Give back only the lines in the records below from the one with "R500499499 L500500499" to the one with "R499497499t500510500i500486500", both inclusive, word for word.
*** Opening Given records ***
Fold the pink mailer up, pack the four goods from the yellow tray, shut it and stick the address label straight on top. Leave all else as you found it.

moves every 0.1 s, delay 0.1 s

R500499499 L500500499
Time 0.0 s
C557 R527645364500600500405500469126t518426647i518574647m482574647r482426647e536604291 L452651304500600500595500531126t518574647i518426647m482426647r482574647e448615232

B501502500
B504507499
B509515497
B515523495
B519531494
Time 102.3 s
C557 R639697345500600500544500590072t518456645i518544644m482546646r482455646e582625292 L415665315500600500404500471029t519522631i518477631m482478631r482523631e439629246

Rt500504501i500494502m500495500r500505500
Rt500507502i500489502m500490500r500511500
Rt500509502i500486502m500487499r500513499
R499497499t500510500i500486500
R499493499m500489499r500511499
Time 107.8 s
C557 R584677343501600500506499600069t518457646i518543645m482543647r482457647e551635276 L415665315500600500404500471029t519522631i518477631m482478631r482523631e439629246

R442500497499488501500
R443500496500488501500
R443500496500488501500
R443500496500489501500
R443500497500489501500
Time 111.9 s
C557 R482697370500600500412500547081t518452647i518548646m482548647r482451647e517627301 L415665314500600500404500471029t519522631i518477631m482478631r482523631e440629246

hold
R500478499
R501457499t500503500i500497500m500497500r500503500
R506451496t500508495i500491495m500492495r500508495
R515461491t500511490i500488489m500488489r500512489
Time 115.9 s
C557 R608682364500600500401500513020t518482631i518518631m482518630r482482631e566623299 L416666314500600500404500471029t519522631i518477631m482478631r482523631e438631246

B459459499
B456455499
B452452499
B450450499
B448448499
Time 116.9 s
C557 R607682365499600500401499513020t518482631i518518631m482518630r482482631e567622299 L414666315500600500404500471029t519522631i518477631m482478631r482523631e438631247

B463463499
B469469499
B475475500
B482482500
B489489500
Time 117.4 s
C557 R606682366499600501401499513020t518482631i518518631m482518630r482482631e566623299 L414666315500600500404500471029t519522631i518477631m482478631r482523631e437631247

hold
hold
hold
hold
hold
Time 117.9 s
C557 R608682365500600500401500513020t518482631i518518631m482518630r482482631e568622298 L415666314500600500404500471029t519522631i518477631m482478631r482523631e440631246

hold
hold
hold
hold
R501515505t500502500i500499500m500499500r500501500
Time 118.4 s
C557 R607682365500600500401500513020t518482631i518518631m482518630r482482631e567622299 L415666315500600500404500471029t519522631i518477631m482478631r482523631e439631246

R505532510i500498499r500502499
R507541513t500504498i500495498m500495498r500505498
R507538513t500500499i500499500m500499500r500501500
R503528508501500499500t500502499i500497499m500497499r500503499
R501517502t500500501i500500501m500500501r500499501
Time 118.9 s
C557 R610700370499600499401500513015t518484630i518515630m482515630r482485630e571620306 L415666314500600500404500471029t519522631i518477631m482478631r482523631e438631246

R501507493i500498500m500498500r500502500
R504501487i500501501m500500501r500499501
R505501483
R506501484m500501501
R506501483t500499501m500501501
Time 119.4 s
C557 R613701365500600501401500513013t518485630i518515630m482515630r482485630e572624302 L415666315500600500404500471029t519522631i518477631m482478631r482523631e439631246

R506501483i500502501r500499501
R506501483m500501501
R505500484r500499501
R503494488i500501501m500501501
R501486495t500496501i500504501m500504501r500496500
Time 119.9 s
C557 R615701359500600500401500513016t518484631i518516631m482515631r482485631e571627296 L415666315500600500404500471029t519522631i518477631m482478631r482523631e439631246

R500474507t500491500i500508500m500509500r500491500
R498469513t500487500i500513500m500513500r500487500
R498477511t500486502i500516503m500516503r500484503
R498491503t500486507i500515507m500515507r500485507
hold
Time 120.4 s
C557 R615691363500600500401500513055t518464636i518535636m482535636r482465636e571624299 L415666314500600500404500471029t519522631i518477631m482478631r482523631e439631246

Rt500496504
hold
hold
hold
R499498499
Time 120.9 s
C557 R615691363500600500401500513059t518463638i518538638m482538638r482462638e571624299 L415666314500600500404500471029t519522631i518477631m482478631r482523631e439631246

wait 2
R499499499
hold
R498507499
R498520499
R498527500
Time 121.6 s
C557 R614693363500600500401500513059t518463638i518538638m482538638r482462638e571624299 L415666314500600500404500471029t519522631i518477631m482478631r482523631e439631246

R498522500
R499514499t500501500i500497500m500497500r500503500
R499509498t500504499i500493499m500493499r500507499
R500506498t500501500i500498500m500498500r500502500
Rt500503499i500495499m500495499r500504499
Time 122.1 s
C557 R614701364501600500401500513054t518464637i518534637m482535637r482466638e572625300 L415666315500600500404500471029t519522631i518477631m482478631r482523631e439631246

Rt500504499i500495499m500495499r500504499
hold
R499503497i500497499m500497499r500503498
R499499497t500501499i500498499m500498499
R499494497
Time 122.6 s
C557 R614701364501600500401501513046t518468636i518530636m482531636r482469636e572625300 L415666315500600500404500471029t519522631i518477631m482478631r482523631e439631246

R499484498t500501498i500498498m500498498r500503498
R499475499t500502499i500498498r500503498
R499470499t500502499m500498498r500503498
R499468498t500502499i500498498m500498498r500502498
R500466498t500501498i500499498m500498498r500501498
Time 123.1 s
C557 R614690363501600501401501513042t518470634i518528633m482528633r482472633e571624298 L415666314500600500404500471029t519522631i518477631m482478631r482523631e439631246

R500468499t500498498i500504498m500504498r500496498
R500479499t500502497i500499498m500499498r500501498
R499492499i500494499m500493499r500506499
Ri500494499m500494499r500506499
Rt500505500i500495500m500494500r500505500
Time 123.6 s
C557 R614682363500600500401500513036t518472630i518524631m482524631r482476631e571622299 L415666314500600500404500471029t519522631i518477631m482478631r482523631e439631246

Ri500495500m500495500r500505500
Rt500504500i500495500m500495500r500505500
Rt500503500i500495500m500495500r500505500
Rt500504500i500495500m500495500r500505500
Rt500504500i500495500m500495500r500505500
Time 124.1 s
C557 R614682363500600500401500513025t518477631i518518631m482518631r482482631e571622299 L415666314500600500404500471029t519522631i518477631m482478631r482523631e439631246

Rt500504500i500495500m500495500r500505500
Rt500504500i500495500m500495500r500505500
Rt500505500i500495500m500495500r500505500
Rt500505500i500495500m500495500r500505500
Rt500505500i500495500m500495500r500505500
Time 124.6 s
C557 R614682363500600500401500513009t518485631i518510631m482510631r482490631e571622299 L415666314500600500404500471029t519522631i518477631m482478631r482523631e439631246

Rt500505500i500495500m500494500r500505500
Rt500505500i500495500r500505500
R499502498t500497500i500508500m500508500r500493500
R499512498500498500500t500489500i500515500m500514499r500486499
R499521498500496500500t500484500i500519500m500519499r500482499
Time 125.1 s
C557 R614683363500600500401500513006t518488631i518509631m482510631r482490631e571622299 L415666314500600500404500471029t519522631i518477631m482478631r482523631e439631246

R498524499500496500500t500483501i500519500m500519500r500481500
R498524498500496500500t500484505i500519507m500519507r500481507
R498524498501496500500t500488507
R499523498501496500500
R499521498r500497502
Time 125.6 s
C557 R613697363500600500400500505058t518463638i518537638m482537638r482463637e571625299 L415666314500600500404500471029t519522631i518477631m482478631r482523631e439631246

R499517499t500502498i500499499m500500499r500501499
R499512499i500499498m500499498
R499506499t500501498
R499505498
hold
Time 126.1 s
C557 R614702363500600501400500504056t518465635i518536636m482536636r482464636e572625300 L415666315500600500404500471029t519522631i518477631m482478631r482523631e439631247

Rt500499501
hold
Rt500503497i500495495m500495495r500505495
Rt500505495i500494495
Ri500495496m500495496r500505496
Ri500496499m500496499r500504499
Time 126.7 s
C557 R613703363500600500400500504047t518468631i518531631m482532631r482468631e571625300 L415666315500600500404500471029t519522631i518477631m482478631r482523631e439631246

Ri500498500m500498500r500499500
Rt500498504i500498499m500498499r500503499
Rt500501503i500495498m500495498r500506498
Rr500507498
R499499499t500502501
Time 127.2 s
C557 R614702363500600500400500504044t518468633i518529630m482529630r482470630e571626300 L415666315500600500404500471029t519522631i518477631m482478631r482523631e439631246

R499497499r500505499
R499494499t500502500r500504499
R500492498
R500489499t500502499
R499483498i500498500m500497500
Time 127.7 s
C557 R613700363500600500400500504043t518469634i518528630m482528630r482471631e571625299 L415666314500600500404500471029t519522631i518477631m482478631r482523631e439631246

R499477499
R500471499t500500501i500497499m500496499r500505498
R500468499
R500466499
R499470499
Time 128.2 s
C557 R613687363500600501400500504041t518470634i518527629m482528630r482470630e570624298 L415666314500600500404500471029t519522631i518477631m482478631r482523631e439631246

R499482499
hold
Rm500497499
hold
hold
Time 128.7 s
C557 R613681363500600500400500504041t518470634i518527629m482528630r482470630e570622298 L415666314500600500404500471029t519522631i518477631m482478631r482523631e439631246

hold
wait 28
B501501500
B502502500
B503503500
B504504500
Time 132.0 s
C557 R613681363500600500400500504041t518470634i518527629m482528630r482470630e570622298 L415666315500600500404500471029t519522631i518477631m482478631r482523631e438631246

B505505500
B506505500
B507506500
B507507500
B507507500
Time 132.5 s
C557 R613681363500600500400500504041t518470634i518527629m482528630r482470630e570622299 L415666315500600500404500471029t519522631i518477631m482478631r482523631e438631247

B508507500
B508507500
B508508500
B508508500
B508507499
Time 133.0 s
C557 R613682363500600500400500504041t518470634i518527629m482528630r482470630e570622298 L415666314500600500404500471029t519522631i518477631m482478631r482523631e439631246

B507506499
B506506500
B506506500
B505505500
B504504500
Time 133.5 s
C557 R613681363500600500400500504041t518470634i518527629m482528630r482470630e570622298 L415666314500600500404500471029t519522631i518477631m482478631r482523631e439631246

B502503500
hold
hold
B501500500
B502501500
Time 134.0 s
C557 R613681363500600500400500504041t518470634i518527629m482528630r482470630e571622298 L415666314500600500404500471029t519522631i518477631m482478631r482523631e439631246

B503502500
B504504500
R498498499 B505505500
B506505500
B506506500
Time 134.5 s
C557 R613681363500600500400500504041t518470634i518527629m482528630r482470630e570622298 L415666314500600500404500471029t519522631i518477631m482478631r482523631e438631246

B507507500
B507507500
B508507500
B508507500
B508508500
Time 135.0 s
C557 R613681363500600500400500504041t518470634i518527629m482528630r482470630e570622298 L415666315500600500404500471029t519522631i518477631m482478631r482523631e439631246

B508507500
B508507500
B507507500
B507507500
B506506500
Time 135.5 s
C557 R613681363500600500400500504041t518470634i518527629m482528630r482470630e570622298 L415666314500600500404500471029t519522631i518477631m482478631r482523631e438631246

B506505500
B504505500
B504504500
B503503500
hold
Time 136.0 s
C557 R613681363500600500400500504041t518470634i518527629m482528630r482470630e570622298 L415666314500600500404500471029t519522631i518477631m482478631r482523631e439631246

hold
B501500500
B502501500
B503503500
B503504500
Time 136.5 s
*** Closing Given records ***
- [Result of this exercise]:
R500499499 L500500499
Time 0.0 s
C557 R527645364500600500405500469126t518426647i518574647m482574647r482426647e536604291 L452651304500600500595500531126t518574647i518426647m482426647r482574647e448615232

B501502500
B504507499
B509515497
B515523495
B519531494
Time 102.3 s
C557 R639697345500600500544500590072t518456645i518544644m482546646r482455646e582625292 L415665315500600500404500471029t519522631i518477631m482478631r482523631e439629246

Rt500504501i500494502m500495500r500505500
Rt500507502i500489502m500490500r500511500
Rt500509502i500486502m500487499r500513499
R499497499t500510500i500486500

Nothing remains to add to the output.